Быстро оцениваю обстановку: Заяц уселась за стол, и сейчас там больше никого нет, не считая официанта, который как раз наливает ей белое игристое.

Она сидит так, что со стороны танцплощадки ее почти не видно за «живой изгородью», которой зал разделён на две зоны. Сидит спиной ко мне: ровная, как гвоздь, и я даже отсюда чувствую ее раздражение.

Мне не нужно к ней походить.

Но в последний раз я видел ее два месяца назад.

И мне не хватает ее дурных сообщений и звонков.

Я все-таки иду к столу.

Держу себя в руках, чтобы не схватить заразу прямо за плечи и не потащить в менее людное место, чтобы поговорить. Не знаю даже о чем. Может, просто хочу еще раз услышать, как стонет?

Наклоняюсь, опираясь на спинку соседнего стула.

Заяц даже ухом не ведет — смотрит прямо перед собой, медленно пьет игристое и напрочь игнорирует набор фруктов на блюде.

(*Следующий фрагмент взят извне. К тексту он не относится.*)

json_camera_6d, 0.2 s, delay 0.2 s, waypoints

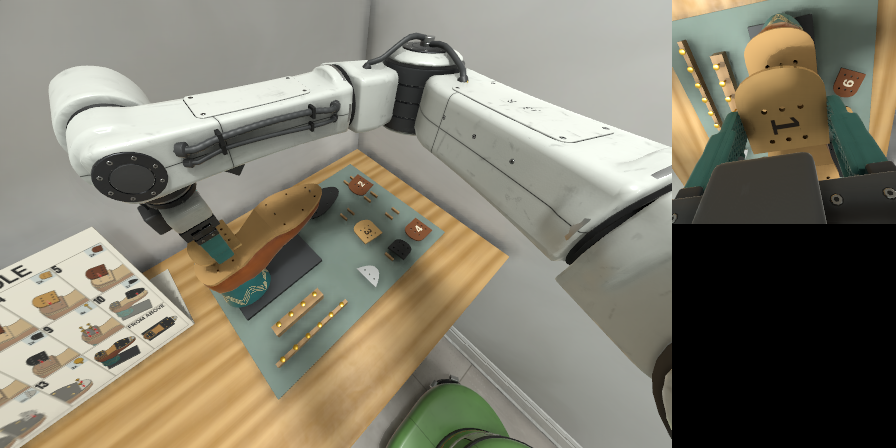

— Зай, что происходит? — нарушаю молчание первым, потому что через минуту танцы закончатся и тогда, скорее всего, поговорить не получится даже шепотом. — Может, вырубишь уже капризную принцессу и вспомнишь, что взрослая?

— Что вы такой злой, Марк Игоревич? — продолжает гипнотизировать взглядом что-то невидимое прямо у себя перед носом. — Подарок не понравился? Простите, на что денег хватило. Зато в их стоимость входит все мое уважение и почтение, и много часов общения оператором и консультантами, действительно ли размер стельки соответствует…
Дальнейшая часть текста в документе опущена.